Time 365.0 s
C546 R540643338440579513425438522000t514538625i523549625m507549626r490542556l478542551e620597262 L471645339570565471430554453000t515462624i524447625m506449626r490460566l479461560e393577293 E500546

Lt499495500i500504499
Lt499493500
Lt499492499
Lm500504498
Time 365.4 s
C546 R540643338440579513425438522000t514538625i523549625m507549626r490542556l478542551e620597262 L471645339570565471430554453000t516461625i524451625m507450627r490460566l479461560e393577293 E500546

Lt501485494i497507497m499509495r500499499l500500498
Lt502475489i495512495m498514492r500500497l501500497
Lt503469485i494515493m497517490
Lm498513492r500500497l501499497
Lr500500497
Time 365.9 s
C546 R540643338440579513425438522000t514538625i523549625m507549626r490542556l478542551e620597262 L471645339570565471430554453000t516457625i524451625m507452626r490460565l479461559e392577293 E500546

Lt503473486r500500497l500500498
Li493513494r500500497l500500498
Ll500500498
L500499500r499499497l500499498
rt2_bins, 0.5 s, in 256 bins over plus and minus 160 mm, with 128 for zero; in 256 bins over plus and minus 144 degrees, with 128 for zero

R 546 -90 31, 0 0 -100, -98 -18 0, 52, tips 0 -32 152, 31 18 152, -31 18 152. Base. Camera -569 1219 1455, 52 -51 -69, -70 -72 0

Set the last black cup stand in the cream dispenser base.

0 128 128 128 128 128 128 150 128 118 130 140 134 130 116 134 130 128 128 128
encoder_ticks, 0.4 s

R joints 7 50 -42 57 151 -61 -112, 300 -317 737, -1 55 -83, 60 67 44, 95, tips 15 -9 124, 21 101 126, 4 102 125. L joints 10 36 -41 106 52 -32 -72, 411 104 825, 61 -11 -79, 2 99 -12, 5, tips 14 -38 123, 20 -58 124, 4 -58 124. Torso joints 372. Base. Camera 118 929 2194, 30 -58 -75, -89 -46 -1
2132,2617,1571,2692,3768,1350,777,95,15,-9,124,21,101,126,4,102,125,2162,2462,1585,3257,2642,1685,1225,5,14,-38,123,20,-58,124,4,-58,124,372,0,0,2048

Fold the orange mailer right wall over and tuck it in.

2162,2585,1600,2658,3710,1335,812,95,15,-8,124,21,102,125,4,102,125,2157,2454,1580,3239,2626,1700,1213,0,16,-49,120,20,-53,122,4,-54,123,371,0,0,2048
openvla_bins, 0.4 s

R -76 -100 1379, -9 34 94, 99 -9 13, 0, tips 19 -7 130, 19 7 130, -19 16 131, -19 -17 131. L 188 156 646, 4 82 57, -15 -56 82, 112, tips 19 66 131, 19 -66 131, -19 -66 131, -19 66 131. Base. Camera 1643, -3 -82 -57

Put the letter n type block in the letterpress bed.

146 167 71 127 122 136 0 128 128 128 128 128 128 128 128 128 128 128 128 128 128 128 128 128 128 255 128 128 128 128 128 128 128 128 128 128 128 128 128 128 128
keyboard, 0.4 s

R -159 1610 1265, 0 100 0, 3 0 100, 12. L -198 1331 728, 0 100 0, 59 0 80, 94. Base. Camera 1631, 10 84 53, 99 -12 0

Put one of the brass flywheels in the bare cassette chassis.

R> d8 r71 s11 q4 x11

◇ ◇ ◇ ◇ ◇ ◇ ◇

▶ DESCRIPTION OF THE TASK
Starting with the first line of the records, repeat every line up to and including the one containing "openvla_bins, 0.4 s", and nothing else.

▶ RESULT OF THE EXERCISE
Time 365.0 s
C546 R540643338440579513425438522000t514538625i523549625m507549626r490542556l478542551e620597262 L471645339570565471430554453000t515462624i524447625m506449626r490460566l479461560e393577293 E500546

Lt499495500i500504499
Lt499493500
Lt499492499
Lm500504498
Time 365.4 s
C546 R540643338440579513425438522000t514538625i523549625m507549626r490542556l478542551e620597262 L471645339570565471430554453000t516461625i524451625m507450627r490460566l479461560e393577293 E500546

Lt501485494i497507497m499509495r500499499l500500498
Lt502475489i495512495m498514492r500500497l501500497
Lt503469485i494515493m497517490
Lm498513492r500500497l501499497
Lr500500497
Time 365.9 s
C546 R540643338440579513425438522000t514538625i523549625m507549626r490542556l478542551e620597262 L471645339570565471430554453000t516457625i524451625m507452626r490460565l479461559e392577293 E500546

Lt503473486r500500497l500500498
Li493513494r500500497l500500498
Ll500500498
L500499500r499499497l500499498
rt2_bins, 0.5 s, in 256 bins over plus and minus 160 mm, with 128 for zero; in 256 bins over plus and minus 144 degrees, with 128 for zero

R 546 -90 31, 0 0 -100, -98 -18 0, 52, tips 0 -32 152, 31 18 152, -31 18 152. Base. Camera -569 1219 1455, 52 -51 -69, -70 -72 0

Set the last black cup stand in the cream dispenser base.

0 128 128 128 128 128 128 150 128 118 130 140 134 130 116 134 130 128 128 128
encoder_ticks, 0.4 s

R joints 7 50 -42 57 151 -61 -112, 300 -317 737, -1 55 -83, 60 67 44, 95, tips 15 -9 124, 21 101 126, 4 102 125. L joints 10 36 -41 106 52 -32 -72, 411 104 825, 61 -11 -79, 2 99 -12, 5, tips 14 -38 123, 20 -58 124, 4 -58 124. Torso joints 372. Base. Camera 118 929 2194, 30 -58 -75, -89 -46 -1
2132,2617,1571,2692,3768,1350,777,95,15,-9,124,21,101,126,4,102,125,2162,2462,1585,3257,2642,1685,1225,5,14,-38,123,20,-58,124,4,-58,124,372,0,0,2048

Fold the orange mailer right wall over and tuck it in.

2162,2585,1600,2658,3710,1335,812,95,15,-8,124,21,102,125,4,102,125,2157,2454,1580,3239,2626,1700,1213,0,16,-49,120,20,-53,122,4,-54,123,371,0,0,2048
openvla_bins, 0.4 s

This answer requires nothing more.